Norsk Døvemuseum (NO)

Norsk Døvemuseum (NO) Responses

More info. about the Norsk Døvemuseum

Questions answered by: Lene S. Strøm, 18 May 2022

Norsk Døvemuseum (NO) Question 1: Interest?

Is there a lot of interest in your Museum, is your Museum important? In your city, your region, in your country? Why? Or... why not?

The Museum is important, but we don’t have many visitors on a daily basis (drop-in). It is a political interest in our museum, and among the deaf community.

The Deaf Museum is a national museum here in Norway, so we represent the whole country, not just our region (Trøndelag).

Norsk Døvemuseum (NO) Question 2: Target Group?

The target group of your Museum: the Deaf community or also hearing persons? Adults, or also children? 

Can you tell us how many people visit your Museum, on average, Per day, week, or per month?

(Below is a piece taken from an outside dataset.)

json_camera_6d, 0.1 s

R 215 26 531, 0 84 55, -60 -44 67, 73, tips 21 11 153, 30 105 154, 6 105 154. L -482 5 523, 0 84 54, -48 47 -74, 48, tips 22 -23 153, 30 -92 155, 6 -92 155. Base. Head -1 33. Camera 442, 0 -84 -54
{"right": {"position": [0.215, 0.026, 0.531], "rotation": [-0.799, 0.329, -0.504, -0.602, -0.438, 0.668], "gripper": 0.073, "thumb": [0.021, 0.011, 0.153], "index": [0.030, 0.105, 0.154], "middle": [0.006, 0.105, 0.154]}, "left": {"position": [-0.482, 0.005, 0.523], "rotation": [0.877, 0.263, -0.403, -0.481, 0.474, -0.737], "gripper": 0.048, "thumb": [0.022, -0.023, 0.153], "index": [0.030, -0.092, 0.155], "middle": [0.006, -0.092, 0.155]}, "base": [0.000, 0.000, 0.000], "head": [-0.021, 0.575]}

We have a debate among our employees these days; is this a museum for the deaf community, or for the hearing to learn about the deaf community? We think this is difficult and have not come to a conclusion yet. We have many school children visiting our museum, and school children for high school, which often are a difficult group to interact with (they are too cool for museums😊). But we learn that we sometimes move them and make them think when they learn about deaf culture.

Target group: Children from 6 – 18, adults who want to learn about deaf culture and the deaf community.

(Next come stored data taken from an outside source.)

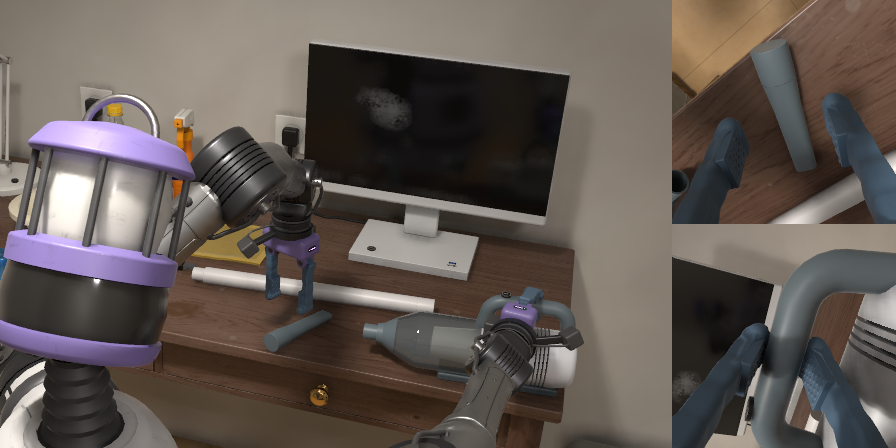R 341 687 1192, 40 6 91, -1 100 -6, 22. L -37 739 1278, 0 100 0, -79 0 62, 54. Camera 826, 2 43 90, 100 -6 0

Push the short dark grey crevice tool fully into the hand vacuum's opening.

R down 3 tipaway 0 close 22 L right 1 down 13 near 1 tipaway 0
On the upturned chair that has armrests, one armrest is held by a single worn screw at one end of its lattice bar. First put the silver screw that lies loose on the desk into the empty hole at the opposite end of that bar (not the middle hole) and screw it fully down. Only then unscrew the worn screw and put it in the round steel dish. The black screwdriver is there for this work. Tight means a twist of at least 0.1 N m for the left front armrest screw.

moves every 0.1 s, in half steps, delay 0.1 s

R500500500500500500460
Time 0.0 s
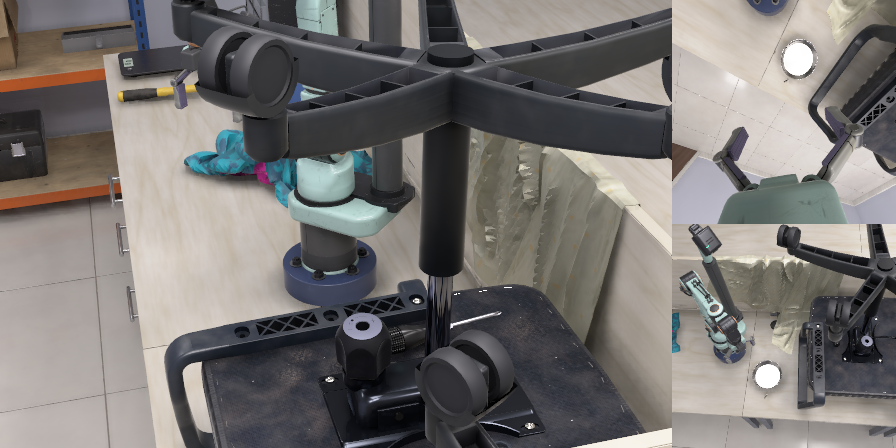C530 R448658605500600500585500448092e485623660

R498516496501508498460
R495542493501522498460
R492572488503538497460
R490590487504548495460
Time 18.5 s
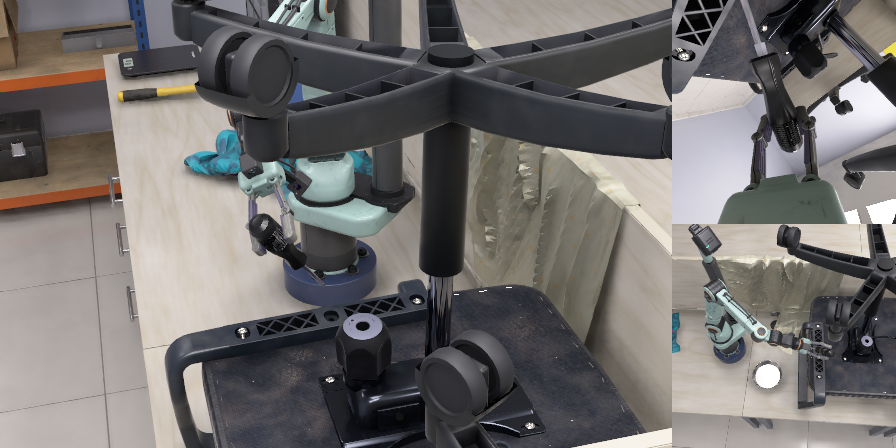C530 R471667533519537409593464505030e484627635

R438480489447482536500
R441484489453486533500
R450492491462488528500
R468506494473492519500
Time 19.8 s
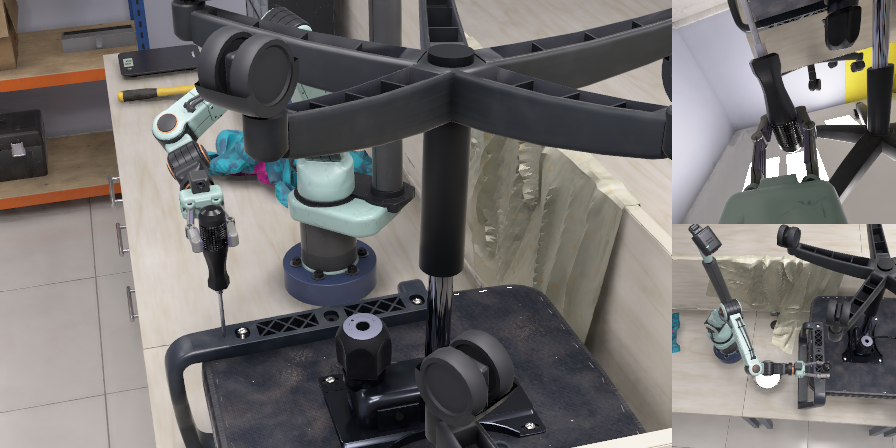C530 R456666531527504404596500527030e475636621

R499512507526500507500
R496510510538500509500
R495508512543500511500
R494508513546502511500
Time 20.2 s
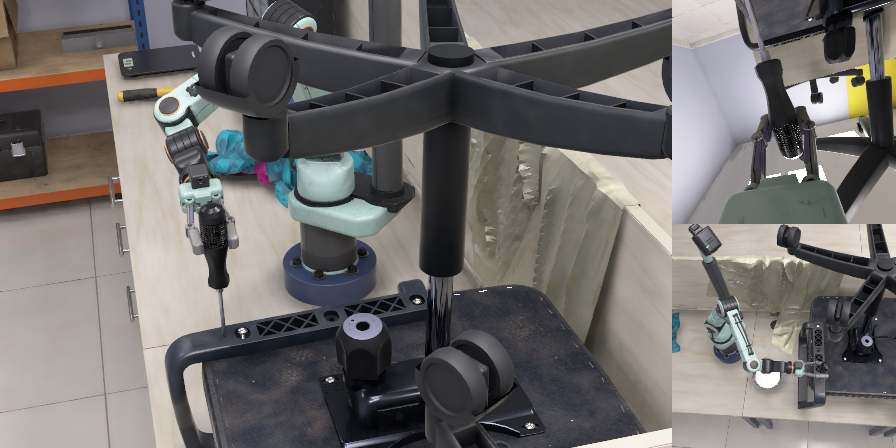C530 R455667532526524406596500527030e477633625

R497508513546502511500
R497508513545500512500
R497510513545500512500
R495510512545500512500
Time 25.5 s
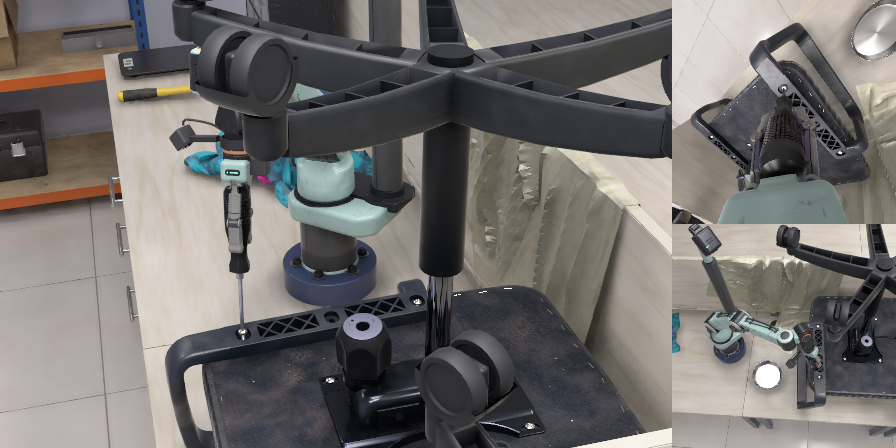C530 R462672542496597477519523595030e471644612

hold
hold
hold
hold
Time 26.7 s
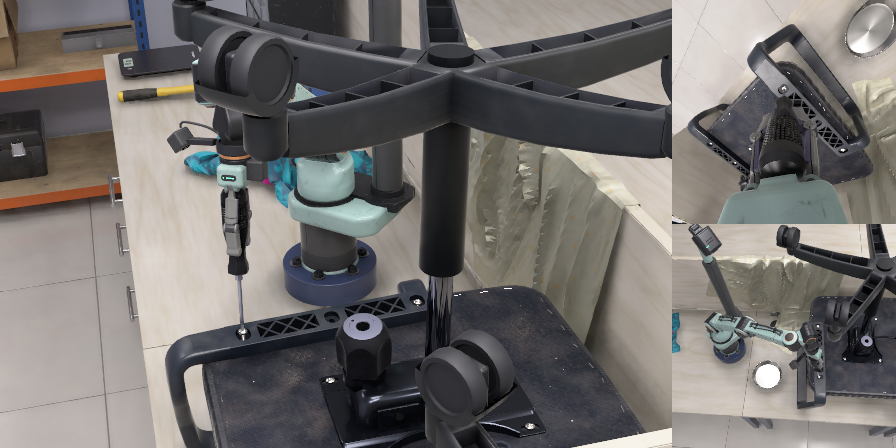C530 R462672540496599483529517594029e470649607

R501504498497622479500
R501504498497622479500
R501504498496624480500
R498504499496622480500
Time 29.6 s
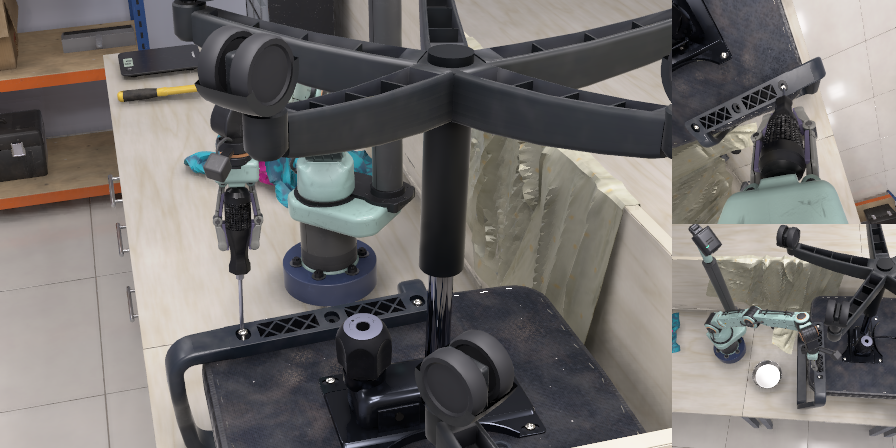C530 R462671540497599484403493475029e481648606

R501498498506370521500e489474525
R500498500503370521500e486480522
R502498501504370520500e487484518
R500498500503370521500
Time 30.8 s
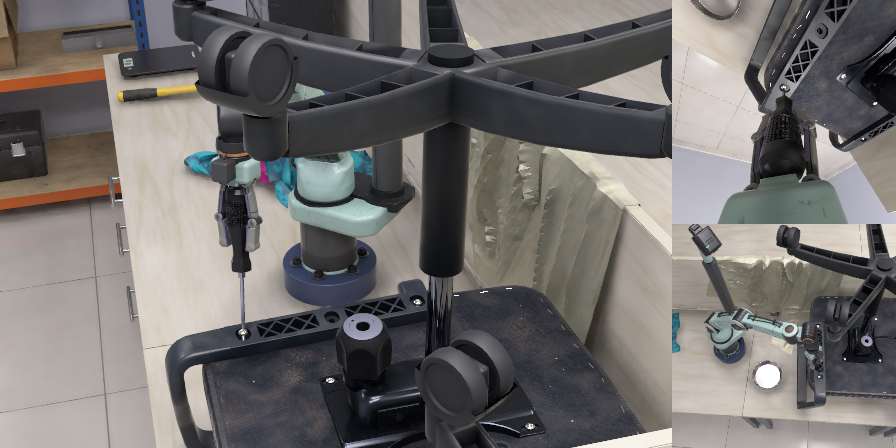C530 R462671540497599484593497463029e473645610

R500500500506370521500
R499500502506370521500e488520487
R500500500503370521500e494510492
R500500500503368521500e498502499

Because of corona, we did’t have many visitors the last years. Usually, we have about 3000 visitors a year (a low amount).

Norsk Døvemuseum (NO) Question 3: Advertising

Does your Museum have a website? Do you use Social Media? Do you advertise in other ways? 

What - in your opinion -  is the most effective way to get people to visit your museum?

We have a website, Facebook and we also advertise in our local newspaper whenever we have an activity at the museum.

I think social media is the best way to reach visitors.

Norsk Døvemuseum (NO) Question 4: Location?

The location of your Museum. Is it in a building that is owned by you? Rented? Can you use it for free? Is your Museum located at a Deaf school, a Deaf Club or a Deaf Association? If we may ask: what are the costs? 

The Deaf Museum in Norway is located in a protected building (we are not allowed to interfere with any of the interior) and is not owned by us. We rent the areas at a pricy cost.

The museum is located in what used to be the Deaf school, but was closed during the 1990’s.

There are also other organizations renting areas in the building. This makes it difficult to make good advertising for the entrance of the museum. 

Norsk Døvemuseum (NO) Question 5: Finances?

Is your museum a commercial enterprise, do you make a profit?

Do you receive funding? From who?

We do not make a profit. The Deaf Museum in Norway is a part of a big collaboration of museums in our region, called Museene i Sør-Trøndelag (MiST).

The museum in MiST receives fundings from the cultural department, so does the Deaf Museum.

Norsk Døvemuseum (NO) Question 6: People working at your Museum ?

Do you have any paid employees? If yes: how many? 

Do you depend on volunteers? How many volunteers work at your Museum?

The people who work at your Museum (as professionals or as volunteers) have they had any special training in Museum Skills, other relevant training? 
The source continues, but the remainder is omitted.